ŻKS ROW Rybnik podejmie w niedzielę zespół z Ostrowa w ramach rewanżowego spotkania półfinałowego Nice PLŻ. Team prowadzony przez Marka Cieślaka ma na swoim koncie aż 18-punktową zaliczkę.

Przy ulicy Gliwickiej dojdzie do ciekawe zapowiadającego się starcia, które wyłoni jednego z finalistów Nice Polskiej Ligi Żużlowej. Oba zespoły niemal od początku roku były wymieniane w gronie faworytów do wygrania rozgrywek. Ekipy od rozpoczęcia sezonu szły "łeb w łeb", a każda z nich zapisała na swoim koncie po dziewięć zwycięstw. Po zakończeniu fazy zasadniczej lepsi okazali się rybniczanie, którzy ewentualne straty efektownie nadrabiali na własnym obiekcie. W pierwszym starciu pokonali Ostrovię u siebie aż 60:30. Nie jest zatem przesądzone, że zaliczka drużyny Marka Cieślaka wystarczy by awansować do finału. Warto wspomnieć, że w tym sezonie jeszcze żadnej drużynie nie udało się zwyciężyć przy Gliwickiej 72. Polonia Bydgoszcz, bo to ona zanotowała tam najwięcej punktów, wywalczyła 39 "oczek".

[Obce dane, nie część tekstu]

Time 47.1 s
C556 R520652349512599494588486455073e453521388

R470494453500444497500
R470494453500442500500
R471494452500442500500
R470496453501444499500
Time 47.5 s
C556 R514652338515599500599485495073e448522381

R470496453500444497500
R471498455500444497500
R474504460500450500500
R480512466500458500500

Gospodarze do tego ważnego spotkania przystąpią w tym samym składzie, w którym wystąpili w piątek. Do zestawienia Jana Grabowskiego wrócił Chris Harris, który w Ostrowie zanotował dopiero swój trzeci występ w lidze polskiej. Brytyjczyk wywalczył dziewięć punktów, co było najwyższym wynikiem w ŻKS ROW Rybnik. Włodarze górnośląskiej drużyny tym razem liczą na mocne wsparcie Harrisa. Przed tygodniem zawodnik wywalczył na torze w Rybniku awans do cyklu Grand Prix 2016, ciesząc swoją efektowną jazdą oczy kibiców. Jednak dla Anglika i Troya Batchelora nie będzie to spokojny weekend. Po piątkowym meczu czeka ich kolejna runda Grand Prix w Krsko, a zaraz po niej spotkanie w Rybniku.

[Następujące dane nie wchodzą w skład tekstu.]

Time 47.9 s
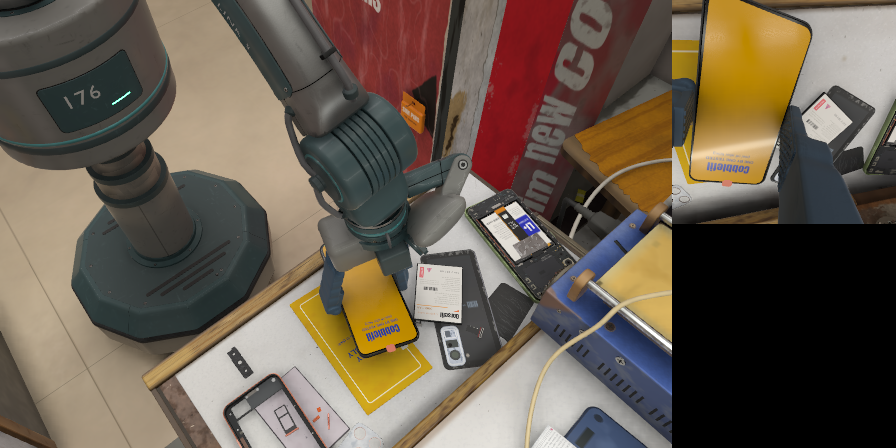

Sympatycy miejscowej drużyny z pewnością liczą na dobrą postawę krajowych seniorów. W głównej mierze to Sebastian Ułamek i Damian Baliński stanowili siłę zespołu, szczególnie na własnym obiekcie. Po przegranym pierwszym meczu półfinałowym, presja spoczywająca na obu żużlowcach jest bardzo duża. W zespole gospodarzy nie wystąpi Dakota North. O punkty walczyć jednak będzie młodszy z Kangurów - Max Fricke.

Ekipa Jana Grabowskiego ma powody do zmartwień
Ekipa Jana Grabowskiego ma powody do zmartwień

Na pozycjach juniorów znajdą się Kacper Woryna i najpewniej Robert Chmiel, który piątkowy występ zakończył bez dorobku punktowego. Podczas pierwszego meczu obu drużyn w Rybniku, para ta wywalczyła aż 12 "oczek" i trzy bonusy. W znakomitej formie w piątek był Mateusz Borowicz, całkiem nieźle pojechał Oskar Ajtner-Gollob. Zdaje się zatem, że miejscowej młodzieży tym razem przyjezdni juniorzy mogą stawiać niemały opór.

Awizowany na niedzielne spotkanie jest Nicklas Porsing. Zawodnik ten nie spisał się jednak najlepiej podczas piątkowego meczu w Ostrowie. Żużlowiec na torze pojawił się dwukrotnie i za każdym razem zamykał stawkę. Tuż po zakończeniu spotkania szkoleniowiec MDM Komputery ŻKS Ostrowia kontaktował się ze Scottem Nichollsem. Jeśli nic nie stanie na przeszkodzie, to zastąpi on Porsinga w Rybniku. Brytyjczyk w czerwcowym spotkaniu na Śląsku wywalczył osiem punktów. Z taką samą zdobyczą mecz zakończył Rune Holta, który w piątek ani razu nie oglądał pleców rywali z Rybnika.

Na stadionie MOSiR-u zameldują się także Mateusz i Michał Szczepaniakowie. Ten drugi doskonale zna owal przy Gliwickiej. W minionym sezonie z powodzeniem reprezentował barwy rybnickiej drużyny. Do walki o awans do finału Nice Polskiej Ligi Żużlowej włączy się także Mikkel Michelsen, który jednak po raz pierwszy w tym sezonie zaprezentuje się w Rybniku.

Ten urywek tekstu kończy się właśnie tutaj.